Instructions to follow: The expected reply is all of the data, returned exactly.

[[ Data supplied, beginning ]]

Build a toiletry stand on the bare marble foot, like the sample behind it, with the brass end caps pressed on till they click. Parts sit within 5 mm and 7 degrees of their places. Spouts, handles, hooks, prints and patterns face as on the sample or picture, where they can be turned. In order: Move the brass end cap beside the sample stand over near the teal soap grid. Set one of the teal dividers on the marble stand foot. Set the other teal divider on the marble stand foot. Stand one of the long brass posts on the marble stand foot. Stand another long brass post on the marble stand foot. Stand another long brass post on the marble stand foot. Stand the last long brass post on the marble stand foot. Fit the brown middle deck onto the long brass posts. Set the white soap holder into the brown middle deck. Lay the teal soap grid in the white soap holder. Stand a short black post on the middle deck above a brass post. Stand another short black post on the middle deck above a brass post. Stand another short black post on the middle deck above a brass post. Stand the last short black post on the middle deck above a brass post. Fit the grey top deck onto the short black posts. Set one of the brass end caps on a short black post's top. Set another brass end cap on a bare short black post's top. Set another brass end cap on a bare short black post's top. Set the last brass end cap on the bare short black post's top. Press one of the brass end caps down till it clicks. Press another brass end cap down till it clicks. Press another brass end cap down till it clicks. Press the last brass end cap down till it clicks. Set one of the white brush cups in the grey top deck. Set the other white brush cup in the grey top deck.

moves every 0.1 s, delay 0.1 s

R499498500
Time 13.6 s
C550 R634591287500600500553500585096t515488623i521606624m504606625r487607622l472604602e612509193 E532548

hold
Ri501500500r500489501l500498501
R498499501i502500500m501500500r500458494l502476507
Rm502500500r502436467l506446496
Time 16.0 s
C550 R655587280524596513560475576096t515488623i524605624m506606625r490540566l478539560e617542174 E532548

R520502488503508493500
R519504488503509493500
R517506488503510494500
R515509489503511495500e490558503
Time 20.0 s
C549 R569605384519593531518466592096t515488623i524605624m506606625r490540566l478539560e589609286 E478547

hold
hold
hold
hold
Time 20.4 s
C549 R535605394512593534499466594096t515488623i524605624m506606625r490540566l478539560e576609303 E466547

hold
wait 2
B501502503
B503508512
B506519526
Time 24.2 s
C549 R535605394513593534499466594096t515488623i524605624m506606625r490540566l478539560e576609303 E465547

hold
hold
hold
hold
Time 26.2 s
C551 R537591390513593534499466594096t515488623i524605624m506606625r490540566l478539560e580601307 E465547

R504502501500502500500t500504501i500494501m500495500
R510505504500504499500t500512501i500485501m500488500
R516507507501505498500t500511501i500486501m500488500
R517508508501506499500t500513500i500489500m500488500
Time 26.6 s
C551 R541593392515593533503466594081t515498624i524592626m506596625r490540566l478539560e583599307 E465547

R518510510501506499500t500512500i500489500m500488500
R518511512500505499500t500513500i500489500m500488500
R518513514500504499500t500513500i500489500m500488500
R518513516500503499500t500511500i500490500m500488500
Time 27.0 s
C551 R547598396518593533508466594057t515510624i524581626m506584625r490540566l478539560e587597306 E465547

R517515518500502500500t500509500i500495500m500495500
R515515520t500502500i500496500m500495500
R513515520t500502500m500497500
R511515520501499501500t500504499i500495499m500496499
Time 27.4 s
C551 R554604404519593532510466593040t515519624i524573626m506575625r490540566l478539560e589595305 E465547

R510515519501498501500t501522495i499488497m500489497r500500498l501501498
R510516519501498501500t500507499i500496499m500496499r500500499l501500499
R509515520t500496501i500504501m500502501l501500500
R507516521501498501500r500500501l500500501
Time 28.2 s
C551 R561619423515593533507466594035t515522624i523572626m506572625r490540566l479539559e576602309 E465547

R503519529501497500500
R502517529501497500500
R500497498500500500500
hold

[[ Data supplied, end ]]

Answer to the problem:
Build a toiletry stand on the bare marble foot, like the sample behind it, with the brass end caps pressed on till they click. Parts sit within 5 mm and 7 degrees of their places. Spouts, handles, hooks, prints and patterns face as on the sample or picture, where they can be turned. In order: Move the brass end cap beside the sample stand over near the teal soap grid. Set one of the teal dividers on the marble stand foot. Set the other teal divider on the marble stand foot. Stand one of the long brass posts on the marble stand foot. Stand another long brass post on the marble stand foot. Stand another long brass post on the marble stand foot. Stand the last long brass post on the marble stand foot. Fit the brown middle deck onto the long brass posts. Set the white soap holder into the brown middle deck. Lay the teal soap grid in the white soap holder. Stand a short black post on the middle deck above a brass post. Stand another short black post on the middle deck above a brass post. Stand another short black post on the middle deck above a brass post. Stand the last short black post on the middle deck above a brass post. Fit the grey top deck onto the short black posts. Set one of the brass end caps on a short black post's top. Set another brass end cap on a bare short black post's top. Set another brass end cap on a bare short black post's top. Set the last brass end cap on the bare short black post's top. Press one of the brass end caps down till it clicks. Press another brass end cap down till it clicks. Press another brass end cap down till it clicks. Press the last brass end cap down till it clicks. Set one of the white brush cups in the grey top deck. Set the other white brush cup in the grey top deck.

moves every 0.1 s, delay 0.1 s

R499498500
Time 13.6 s
C550 R634591287500600500553500585096t515488623i521606624m504606625r487607622l472604602e612509193 E532548

hold
Ri501500500r500489501l500498501
R498499501i502500500m501500500r500458494l502476507
Rm502500500r502436467l506446496
Time 16.0 s
C550 R655587280524596513560475576096t515488623i524605624m506606625r490540566l478539560e617542174 E532548

R520502488503508493500
R519504488503509493500
R517506488503510494500
R515509489503511495500e490558503
Time 20.0 s
C549 R569605384519593531518466592096t515488623i524605624m506606625r490540566l478539560e589609286 E478547

hold
hold
hold
hold
Time 20.4 s
C549 R535605394512593534499466594096t515488623i524605624m506606625r490540566l478539560e576609303 E466547

hold
wait 2
B501502503
B503508512
B506519526
Time 24.2 s
C549 R535605394513593534499466594096t515488623i524605624m506606625r490540566l478539560e576609303 E465547

hold
hold
hold
hold
Time 26.2 s
C551 R537591390513593534499466594096t515488623i524605624m506606625r490540566l478539560e580601307 E465547

R504502501500502500500t500504501i500494501m500495500
R510505504500504499500t500512501i500485501m500488500
R516507507501505498500t500511501i500486501m500488500
R517508508501506499500t500513500i500489500m500488500
Time 26.6 s
C551 R541593392515593533503466594081t515498624i524592626m506596625r490540566l478539560e583599307 E465547

R518510510501506499500t500512500i500489500m500488500
R518511512500505499500t500513500i500489500m500488500
R518513514500504499500t500513500i500489500m500488500
R518513516500503499500t500511500i500490500m500488500
Time 27.0 s
C551 R547598396518593533508466594057t515510624i524581626m506584625r490540566l478539560e587597306 E465547

R517515518500502500500t500509500i500495500m500495500
R515515520t500502500i500496500m500495500
R513515520t500502500m500497500
R511515520501499501500t500504499i500495499m500496499
Time 27.4 s
C551 R554604404519593532510466593040t515519624i524573626m506575625r490540566l478539560e589595305 E465547

R510515519501498501500t501522495i499488497m500489497r500500498l501501498
R510516519501498501500t500507499i500496499m500496499r500500499l501500499
R509515520t500496501i500504501m500502501l501500500
R507516521501498501500r500500501l500500501
Time 28.2 s
C551 R561619423515593533507466594035t515522624i523572626m506572625r490540566l479539559e576602309 E465547

R503519529501497500500
R502517529501497500500
R500497498500500500500
hold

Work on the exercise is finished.